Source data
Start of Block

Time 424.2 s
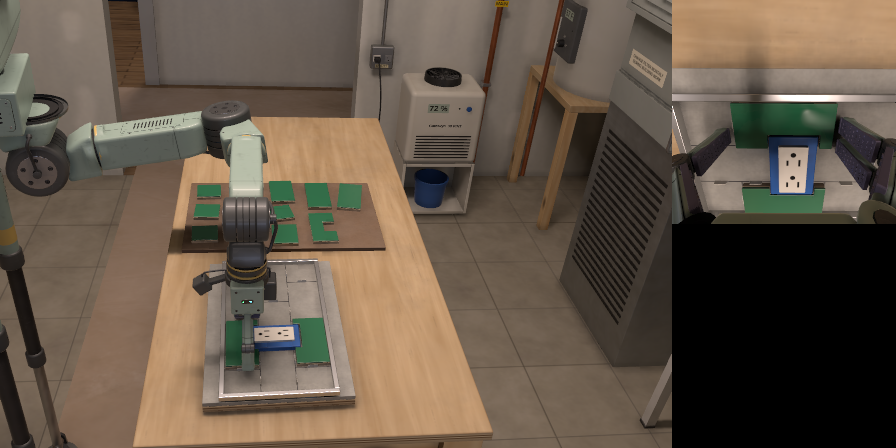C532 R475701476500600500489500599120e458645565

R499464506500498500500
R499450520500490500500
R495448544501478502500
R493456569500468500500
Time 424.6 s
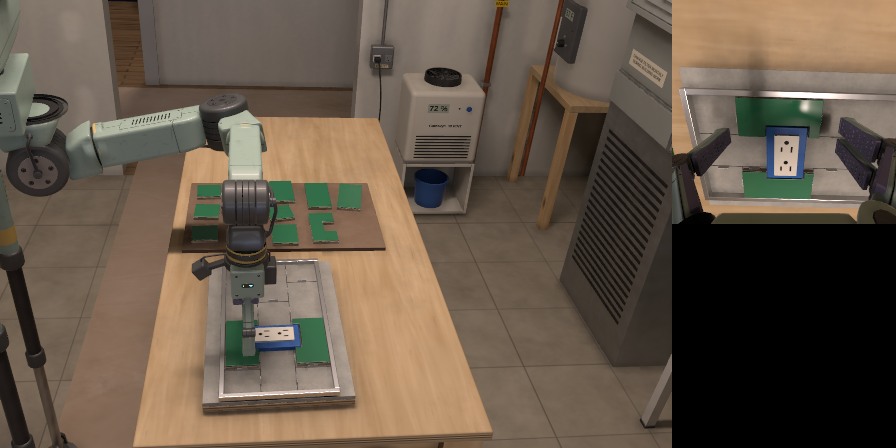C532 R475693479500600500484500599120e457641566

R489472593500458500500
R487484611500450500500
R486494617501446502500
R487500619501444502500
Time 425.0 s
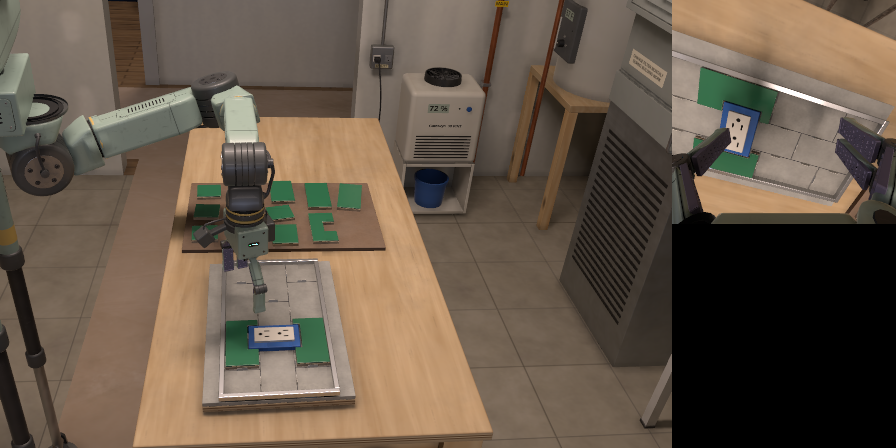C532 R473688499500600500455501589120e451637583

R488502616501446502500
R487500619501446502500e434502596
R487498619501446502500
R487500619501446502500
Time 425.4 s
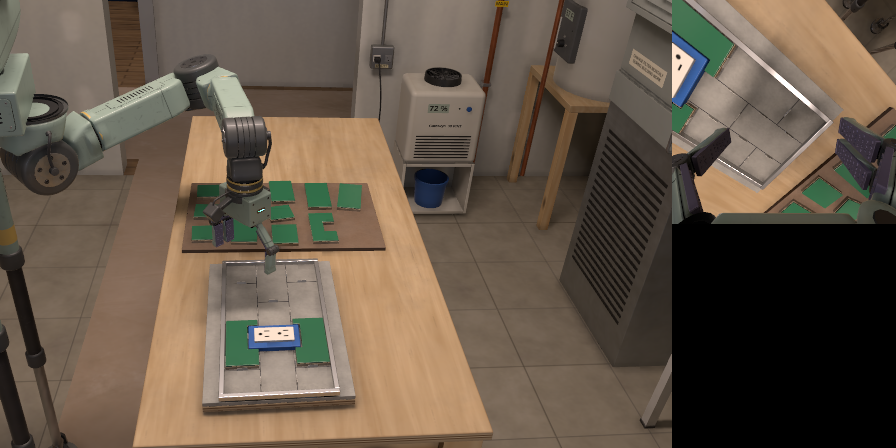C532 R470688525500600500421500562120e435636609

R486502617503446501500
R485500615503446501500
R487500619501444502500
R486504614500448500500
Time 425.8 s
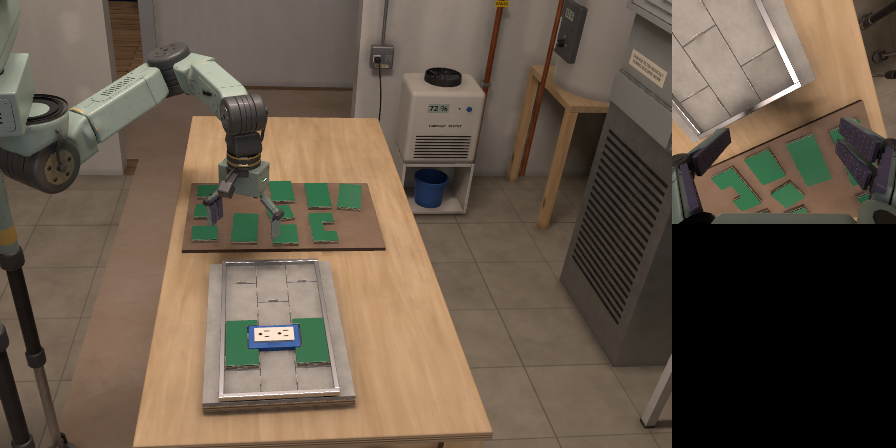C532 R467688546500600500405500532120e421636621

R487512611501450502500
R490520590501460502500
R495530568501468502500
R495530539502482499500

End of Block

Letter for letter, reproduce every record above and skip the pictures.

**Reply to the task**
Time 424.2 s
C532 R475701476500600500489500599120e458645565

R499464506500498500500
R499450520500490500500
R495448544501478502500
R493456569500468500500
Time 424.6 s
C532 R475693479500600500484500599120e457641566

R489472593500458500500
R487484611500450500500
R486494617501446502500
R487500619501444502500
Time 425.0 s
C532 R473688499500600500455501589120e451637583

R488502616501446502500
R487500619501446502500e434502596
R487498619501446502500
R487500619501446502500
Time 425.4 s
C532 R470688525500600500421500562120e435636609

R486502617503446501500
R485500615503446501500
R487500619501444502500
R486504614500448500500
Time 425.8 s
C532 R467688546500600500405500532120e421636621

R487512611501450502500
R490520590501460502500
R495530568501468502500
R495530539502482499500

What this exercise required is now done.